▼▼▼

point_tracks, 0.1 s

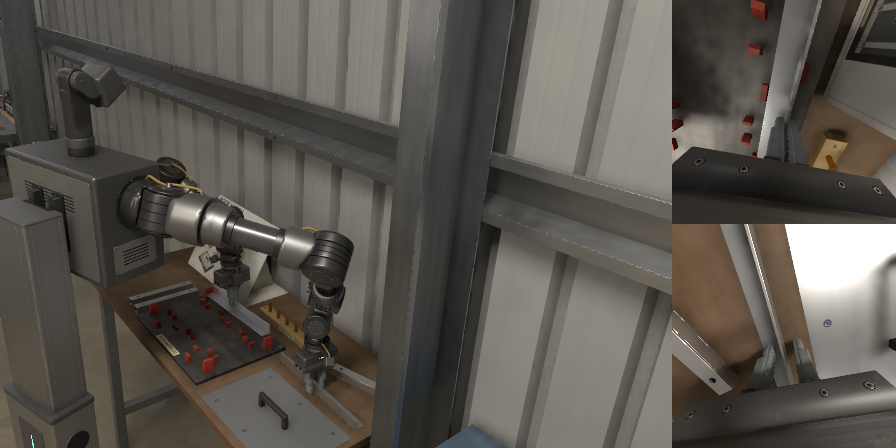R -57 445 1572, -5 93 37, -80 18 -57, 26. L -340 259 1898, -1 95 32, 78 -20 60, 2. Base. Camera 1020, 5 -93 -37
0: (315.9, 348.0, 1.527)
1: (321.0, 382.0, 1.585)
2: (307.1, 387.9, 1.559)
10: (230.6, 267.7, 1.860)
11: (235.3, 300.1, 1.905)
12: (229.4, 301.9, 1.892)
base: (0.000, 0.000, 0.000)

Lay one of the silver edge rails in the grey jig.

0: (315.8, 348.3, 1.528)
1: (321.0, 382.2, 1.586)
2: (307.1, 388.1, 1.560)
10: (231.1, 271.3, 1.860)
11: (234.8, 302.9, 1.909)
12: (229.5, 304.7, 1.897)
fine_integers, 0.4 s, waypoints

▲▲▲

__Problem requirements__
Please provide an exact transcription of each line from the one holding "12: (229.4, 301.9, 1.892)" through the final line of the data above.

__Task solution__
12: (229.4, 301.9, 1.892)
base: (0.000, 0.000, 0.000)

Lay one of the silver edge rails in the grey jig.

0: (315.8, 348.3, 1.528)
1: (321.0, 382.2, 1.586)
2: (307.1, 388.1, 1.560)
10: (231.1, 271.3, 1.860)
11: (234.8, 302.9, 1.909)
12: (229.5, 304.7, 1.897)
fine_integers, 0.4 s, waypoints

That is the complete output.